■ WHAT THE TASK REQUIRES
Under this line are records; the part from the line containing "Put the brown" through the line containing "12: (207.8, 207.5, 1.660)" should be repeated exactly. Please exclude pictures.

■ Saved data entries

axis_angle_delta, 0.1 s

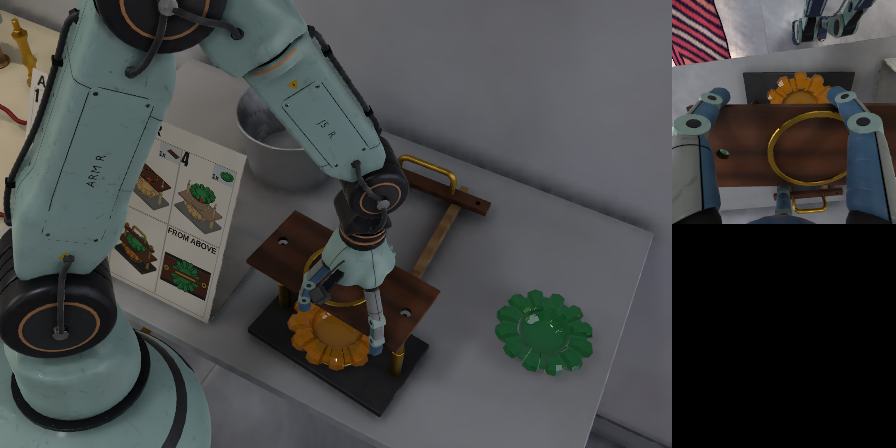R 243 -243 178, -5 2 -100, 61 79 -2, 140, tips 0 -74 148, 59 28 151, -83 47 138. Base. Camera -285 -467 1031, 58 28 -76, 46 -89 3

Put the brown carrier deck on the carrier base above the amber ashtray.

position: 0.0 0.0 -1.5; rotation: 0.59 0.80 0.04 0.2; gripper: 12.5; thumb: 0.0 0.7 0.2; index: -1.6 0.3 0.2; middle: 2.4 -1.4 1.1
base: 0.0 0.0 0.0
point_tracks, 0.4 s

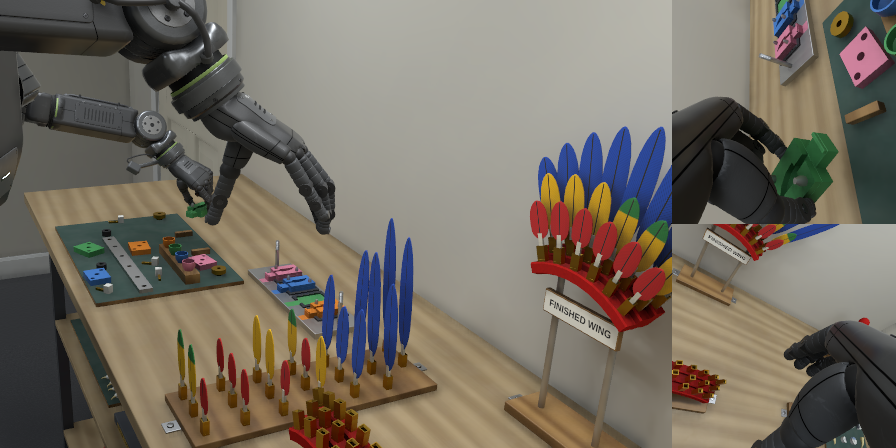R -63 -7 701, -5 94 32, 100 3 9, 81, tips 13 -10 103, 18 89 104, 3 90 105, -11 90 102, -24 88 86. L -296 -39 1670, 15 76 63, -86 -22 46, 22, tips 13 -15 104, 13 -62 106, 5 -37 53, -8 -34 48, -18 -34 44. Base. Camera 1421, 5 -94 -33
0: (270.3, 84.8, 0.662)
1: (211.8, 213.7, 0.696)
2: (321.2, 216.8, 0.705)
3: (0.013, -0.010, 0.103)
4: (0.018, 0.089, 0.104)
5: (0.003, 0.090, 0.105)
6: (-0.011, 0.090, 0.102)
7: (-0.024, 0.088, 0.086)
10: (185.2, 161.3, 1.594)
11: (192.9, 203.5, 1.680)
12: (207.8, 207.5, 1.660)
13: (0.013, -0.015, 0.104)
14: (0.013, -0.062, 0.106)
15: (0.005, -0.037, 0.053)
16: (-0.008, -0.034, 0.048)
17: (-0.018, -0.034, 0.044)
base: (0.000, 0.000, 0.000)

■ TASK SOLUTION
Put the brown carrier deck on the carrier base above the amber ashtray.

position: 0.0 0.0 -1.5; rotation: 0.59 0.80 0.04 0.2; gripper: 12.5; thumb: 0.0 0.7 0.2; index: -1.6 0.3 0.2; middle: 2.4 -1.4 1.1
base: 0.0 0.0 0.0
point_tracks, 0.4 s

R -63 -7 701, -5 94 32, 100 3 9, 81, tips 13 -10 103, 18 89 104, 3 90 105, -11 90 102, -24 88 86. L -296 -39 1670, 15 76 63, -86 -22 46, 22, tips 13 -15 104, 13 -62 106, 5 -37 53, -8 -34 48, -18 -34 44. Base. Camera 1421, 5 -94 -33
0: (270.3, 84.8, 0.662)
1: (211.8, 213.7, 0.696)
2: (321.2, 216.8, 0.705)
3: (0.013, -0.010, 0.103)
4: (0.018, 0.089, 0.104)
5: (0.003, 0.090, 0.105)
6: (-0.011, 0.090, 0.102)
7: (-0.024, 0.088, 0.086)
10: (185.2, 161.3, 1.594)
11: (192.9, 203.5, 1.680)
12: (207.8, 207.5, 1.660)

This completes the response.